Each letter in steps triggers one preprocessing step, executed in order:

n

normalize_total (1e4)

l

log1p + store .raw

f

highly_variable_genes + filter

r

remove cell-cycle genes

s

scale (max_value=10)

p

PCA

k

kNN neighbors

u

UMAP

c

leiden clustering

Parameters

adata : AnnData steps : str

Letters selecting which steps to run. Default "fspkuc".

n_pcsint

Number of PCs for neighbor search.
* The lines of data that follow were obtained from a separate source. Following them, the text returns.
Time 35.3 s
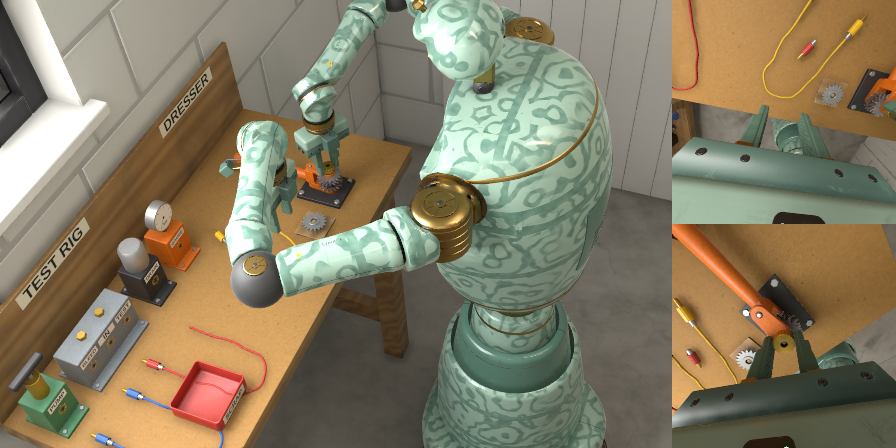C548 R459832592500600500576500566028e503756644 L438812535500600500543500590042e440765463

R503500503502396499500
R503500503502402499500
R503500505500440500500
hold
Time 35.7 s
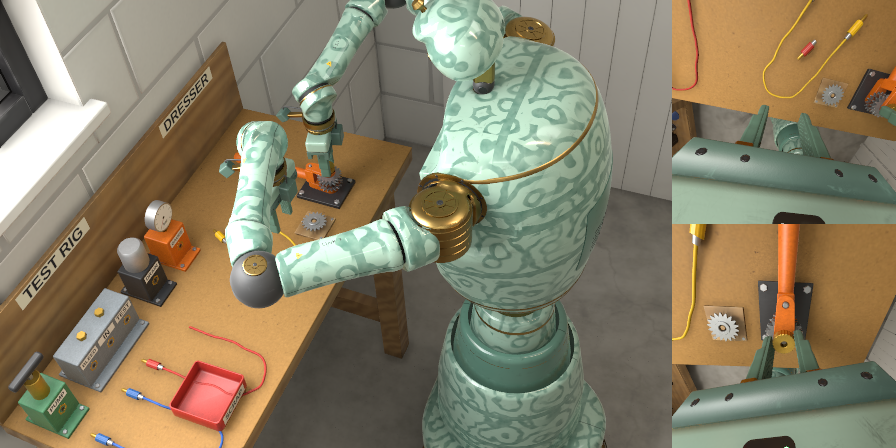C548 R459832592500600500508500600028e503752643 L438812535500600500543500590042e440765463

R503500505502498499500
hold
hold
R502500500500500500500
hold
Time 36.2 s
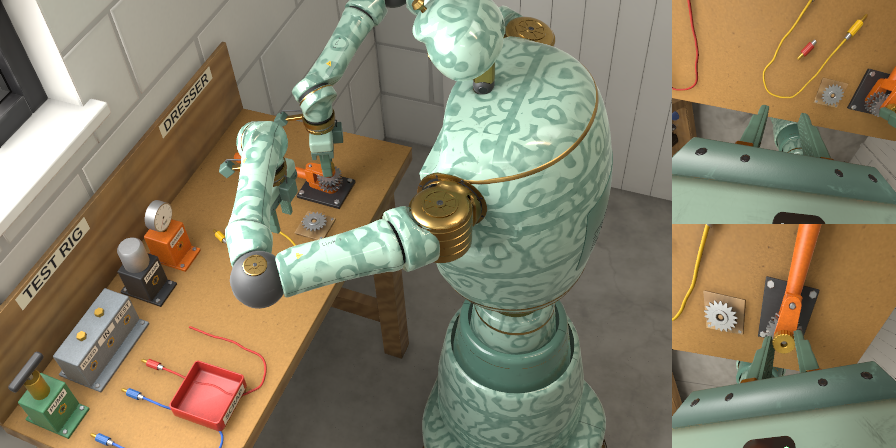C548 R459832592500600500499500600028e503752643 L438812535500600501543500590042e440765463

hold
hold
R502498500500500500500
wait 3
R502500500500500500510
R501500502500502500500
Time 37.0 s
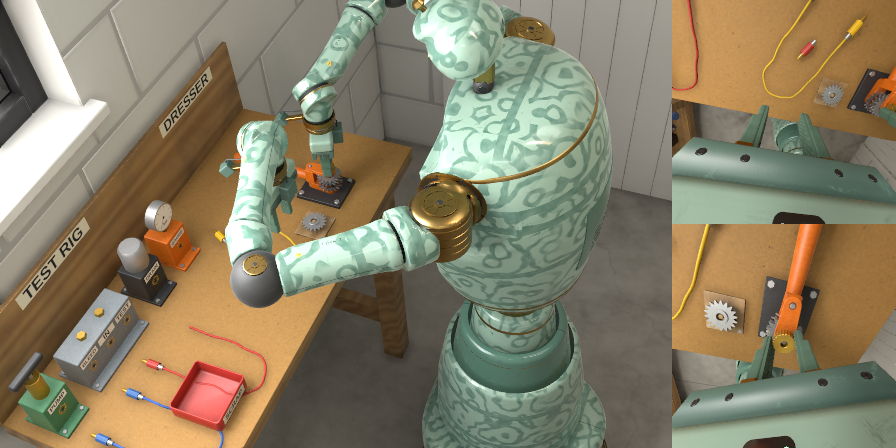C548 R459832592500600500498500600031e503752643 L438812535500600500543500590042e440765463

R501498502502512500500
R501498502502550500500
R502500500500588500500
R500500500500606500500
Default 50.

sceleto.read_process(adata, version: str, *, species: str = 'human', sample: str | None = None, define_var: bool = True, call_doublet: bool = True, write: bool = True, min_n_counts: int = 1000, min_n_genes: int = 500, max_n_genes: int = 7000, max_pct_mito: float = 0.5)[source]

QC filtering + optional doublet detection + write.

Parameters

adataAnnData

Raw count matrix.

versionstr

Version tag for the output filename.

speciesstr

"human" or "mouse" (determines mito gene prefix).

samplestr, optional

Sample name stored in adata.obs["Sample"].

define_varbool

If True, copy gene names / Ensembl IDs into adata.var.

call_doubletbool

If True, run scrublet for doublet detection (lazy import).

writebool

If True, save filtered adata as h5ad.

min_n_counts, min_n_genes, max_n_genesint

Cell-level count / gene number thresholds.

max_pct_mitofloat

Maximum mitochondrial fraction (0–1).

sceleto.remove_geneset(adata, geneset)[source]

Remove genes in geneset from adata and return a copy.